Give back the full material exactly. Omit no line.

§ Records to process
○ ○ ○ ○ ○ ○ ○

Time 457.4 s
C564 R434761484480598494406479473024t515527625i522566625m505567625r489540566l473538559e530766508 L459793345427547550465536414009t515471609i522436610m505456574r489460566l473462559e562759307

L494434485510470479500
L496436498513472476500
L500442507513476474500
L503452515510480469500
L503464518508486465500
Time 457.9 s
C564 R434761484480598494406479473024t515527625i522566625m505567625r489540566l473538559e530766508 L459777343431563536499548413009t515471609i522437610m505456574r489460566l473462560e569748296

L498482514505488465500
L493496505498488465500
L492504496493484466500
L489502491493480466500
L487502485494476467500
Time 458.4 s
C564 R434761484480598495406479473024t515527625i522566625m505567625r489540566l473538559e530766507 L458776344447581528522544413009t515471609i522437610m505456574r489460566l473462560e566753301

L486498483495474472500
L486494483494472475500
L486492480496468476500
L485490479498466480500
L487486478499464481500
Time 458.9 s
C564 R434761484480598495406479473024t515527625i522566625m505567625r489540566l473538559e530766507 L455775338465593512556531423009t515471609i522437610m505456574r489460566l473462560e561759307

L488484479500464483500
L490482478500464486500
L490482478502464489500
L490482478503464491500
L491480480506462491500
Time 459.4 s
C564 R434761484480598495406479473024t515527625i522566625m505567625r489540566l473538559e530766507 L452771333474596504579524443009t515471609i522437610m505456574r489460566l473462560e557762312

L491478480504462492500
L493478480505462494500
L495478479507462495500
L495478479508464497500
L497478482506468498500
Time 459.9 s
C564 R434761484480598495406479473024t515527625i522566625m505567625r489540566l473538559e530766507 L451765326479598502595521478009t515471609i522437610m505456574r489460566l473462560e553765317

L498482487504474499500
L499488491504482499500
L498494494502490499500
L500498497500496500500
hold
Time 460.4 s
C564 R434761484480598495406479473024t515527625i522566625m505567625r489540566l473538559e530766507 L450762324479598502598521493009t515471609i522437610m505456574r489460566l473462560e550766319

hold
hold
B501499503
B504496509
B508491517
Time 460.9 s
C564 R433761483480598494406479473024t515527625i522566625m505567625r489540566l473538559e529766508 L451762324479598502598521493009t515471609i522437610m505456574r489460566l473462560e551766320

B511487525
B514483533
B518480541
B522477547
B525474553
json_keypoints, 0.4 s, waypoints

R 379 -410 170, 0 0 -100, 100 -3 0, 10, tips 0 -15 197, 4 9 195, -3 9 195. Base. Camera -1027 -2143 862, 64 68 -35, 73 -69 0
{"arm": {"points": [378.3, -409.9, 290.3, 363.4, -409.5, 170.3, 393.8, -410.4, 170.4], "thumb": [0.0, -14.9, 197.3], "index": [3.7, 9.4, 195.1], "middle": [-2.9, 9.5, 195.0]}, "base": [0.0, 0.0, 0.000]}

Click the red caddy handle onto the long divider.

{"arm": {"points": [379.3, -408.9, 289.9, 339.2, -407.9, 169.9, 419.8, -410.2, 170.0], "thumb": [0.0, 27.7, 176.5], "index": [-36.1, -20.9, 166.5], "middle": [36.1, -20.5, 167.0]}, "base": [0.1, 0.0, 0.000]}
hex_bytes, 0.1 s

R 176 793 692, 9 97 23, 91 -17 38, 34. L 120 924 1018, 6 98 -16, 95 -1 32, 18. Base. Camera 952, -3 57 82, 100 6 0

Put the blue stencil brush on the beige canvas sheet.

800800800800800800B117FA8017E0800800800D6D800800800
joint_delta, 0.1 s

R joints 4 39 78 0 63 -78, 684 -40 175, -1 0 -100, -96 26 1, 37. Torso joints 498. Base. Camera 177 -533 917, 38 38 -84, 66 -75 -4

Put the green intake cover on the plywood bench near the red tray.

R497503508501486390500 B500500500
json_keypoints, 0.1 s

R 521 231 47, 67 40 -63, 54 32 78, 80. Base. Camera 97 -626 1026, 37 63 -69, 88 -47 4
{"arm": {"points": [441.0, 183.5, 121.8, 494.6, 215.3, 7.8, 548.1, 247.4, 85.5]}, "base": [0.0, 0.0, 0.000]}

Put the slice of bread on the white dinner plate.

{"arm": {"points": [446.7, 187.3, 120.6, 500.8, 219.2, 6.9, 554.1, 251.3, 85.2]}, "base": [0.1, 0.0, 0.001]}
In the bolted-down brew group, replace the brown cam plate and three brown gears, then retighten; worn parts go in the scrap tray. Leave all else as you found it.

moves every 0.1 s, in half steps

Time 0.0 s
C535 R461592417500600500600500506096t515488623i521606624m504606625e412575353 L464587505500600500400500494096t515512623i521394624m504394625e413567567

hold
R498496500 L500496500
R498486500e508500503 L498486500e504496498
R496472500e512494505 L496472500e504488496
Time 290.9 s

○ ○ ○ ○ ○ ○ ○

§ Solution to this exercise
Time 457.4 s
C564 R434761484480598494406479473024t515527625i522566625m505567625r489540566l473538559e530766508 L459793345427547550465536414009t515471609i522436610m505456574r489460566l473462559e562759307

L494434485510470479500
L496436498513472476500
L500442507513476474500
L503452515510480469500
L503464518508486465500
Time 457.9 s
C564 R434761484480598494406479473024t515527625i522566625m505567625r489540566l473538559e530766508 L459777343431563536499548413009t515471609i522437610m505456574r489460566l473462560e569748296

L498482514505488465500
L493496505498488465500
L492504496493484466500
L489502491493480466500
L487502485494476467500
Time 458.4 s
C564 R434761484480598495406479473024t515527625i522566625m505567625r489540566l473538559e530766507 L458776344447581528522544413009t515471609i522437610m505456574r489460566l473462560e566753301

L486498483495474472500
L486494483494472475500
L486492480496468476500
L485490479498466480500
L487486478499464481500
Time 458.9 s
C564 R434761484480598495406479473024t515527625i522566625m505567625r489540566l473538559e530766507 L455775338465593512556531423009t515471609i522437610m505456574r489460566l473462560e561759307

L488484479500464483500
L490482478500464486500
L490482478502464489500
L490482478503464491500
L491480480506462491500
Time 459.4 s
C564 R434761484480598495406479473024t515527625i522566625m505567625r489540566l473538559e530766507 L452771333474596504579524443009t515471609i522437610m505456574r489460566l473462560e557762312

L491478480504462492500
L493478480505462494500
L495478479507462495500
L495478479508464497500
L497478482506468498500
Time 459.9 s
C564 R434761484480598495406479473024t515527625i522566625m505567625r489540566l473538559e530766507 L451765326479598502595521478009t515471609i522437610m505456574r489460566l473462560e553765317

L498482487504474499500
L499488491504482499500
L498494494502490499500
L500498497500496500500
hold
Time 460.4 s
C564 R434761484480598495406479473024t515527625i522566625m505567625r489540566l473538559e530766507 L450762324479598502598521493009t515471609i522437610m505456574r489460566l473462560e550766319

hold
hold
B501499503
B504496509
B508491517
Time 460.9 s
C564 R433761483480598494406479473024t515527625i522566625m505567625r489540566l473538559e529766508 L451762324479598502598521493009t515471609i522437610m505456574r489460566l473462560e551766320

B511487525
B514483533
B518480541
B522477547
B525474553
json_keypoints, 0.4 s, waypoints

R 379 -410 170, 0 0 -100, 100 -3 0, 10, tips 0 -15 197, 4 9 195, -3 9 195. Base. Camera -1027 -2143 862, 64 68 -35, 73 -69 0
{"arm": {"points": [378.3, -409.9, 290.3, 363.4, -409.5, 170.3, 393.8, -410.4, 170.4], "thumb": [0.0, -14.9, 197.3], "index": [3.7, 9.4, 195.1], "middle": [-2.9, 9.5, 195.0]}, "base": [0.0, 0.0, 0.000]}

Click the red caddy handle onto the long divider.

{"arm": {"points": [379.3, -408.9, 289.9, 339.2, -407.9, 169.9, 419.8, -410.2, 170.0], "thumb": [0.0, 27.7, 176.5], "index": [-36.1, -20.9, 166.5], "middle": [36.1, -20.5, 167.0]}, "base": [0.1, 0.0, 0.000]}
hex_bytes, 0.1 s

R 176 793 692, 9 97 23, 91 -17 38, 34. L 120 924 1018, 6 98 -16, 95 -1 32, 18. Base. Camera 952, -3 57 82, 100 6 0

Put the blue stencil brush on the beige canvas sheet.

800800800800800800B117FA8017E0800800800D6D800800800
joint_delta, 0.1 s

R joints 4 39 78 0 63 -78, 684 -40 175, -1 0 -100, -96 26 1, 37. Torso joints 498. Base. Camera 177 -533 917, 38 38 -84, 66 -75 -4

Put the green intake cover on the plywood bench near the red tray.

R497503508501486390500 B500500500
json_keypoints, 0.1 s

R 521 231 47, 67 40 -63, 54 32 78, 80. Base. Camera 97 -626 1026, 37 63 -69, 88 -47 4
{"arm": {"points": [441.0, 183.5, 121.8, 494.6, 215.3, 7.8, 548.1, 247.4, 85.5]}, "base": [0.0, 0.0, 0.000]}

Put the slice of bread on the white dinner plate.

{"arm": {"points": [446.7, 187.3, 120.6, 500.8, 219.2, 6.9, 554.1, 251.3, 85.2]}, "base": [0.1, 0.0, 0.001]}
In the bolted-down brew group, replace the brown cam plate and three brown gears, then retighten; worn parts go in the scrap tray. Leave all else as you found it.

moves every 0.1 s, in half steps

Time 0.0 s
C535 R461592417500600500600500506096t515488623i521606624m504606625e412575353 L464587505500600500400500494096t515512623i521394624m504394625e413567567

hold
R498496500 L500496500
R498486500e508500503 L498486500e504496498
R496472500e512494505 L496472500e504488496
Time 290.9 s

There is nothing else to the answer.